CEDAR RAPIDS — Only 334 people were tested for the coronavirus disease over the first four days of a new drive-through site in Cedar Rapids, according to health officials, and a “fairly large amount” of those results were deemed inconclusive, Linn County Supervisor Stacey Walker said Wednesday.
The Cedar Rapids testing location is one of eight drive-though sites in Iowa that have opened or are about to as part of the Test Iowa Initiative.
In announcing the initiative April 21, Gov. Kim Reynolds said that “the ability to conduct large-scale assessment and testing is critical to understand how prevalent this disease is and how it’s evolving.”
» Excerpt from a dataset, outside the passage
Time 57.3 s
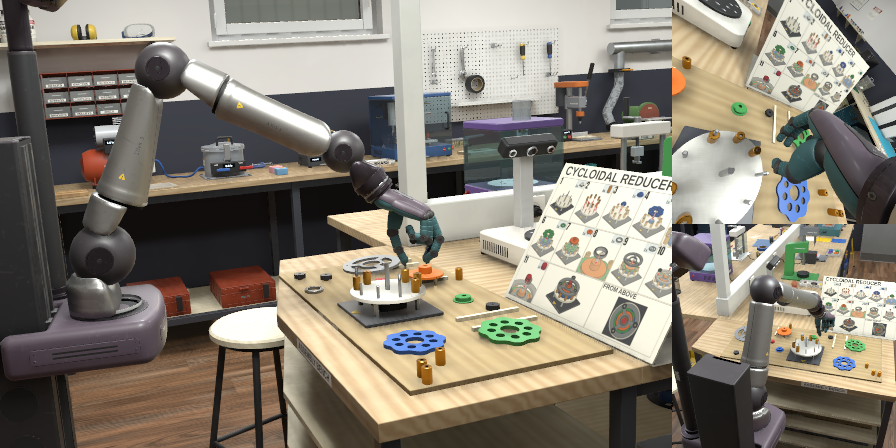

The state signed a $26 million, no-bid contract with a Utah company to supply over 500,00 test kits and machines to help run the tests.
But Walker said almost 10 percent of the results from the Cedar Rapids location were found inconclusive — and that it’s “troubling” it took “five to six days” to get any results at all.
“That’s a very long time in between when these tests were administered and when our public health officials were able to begin acting on it and start contact tracing,” Walker said.
Linn County Public Health requested to be in charge of contact tracing for Linn County residents tested at Test Iowa sites. The state has said the National Guard is helping at other sites.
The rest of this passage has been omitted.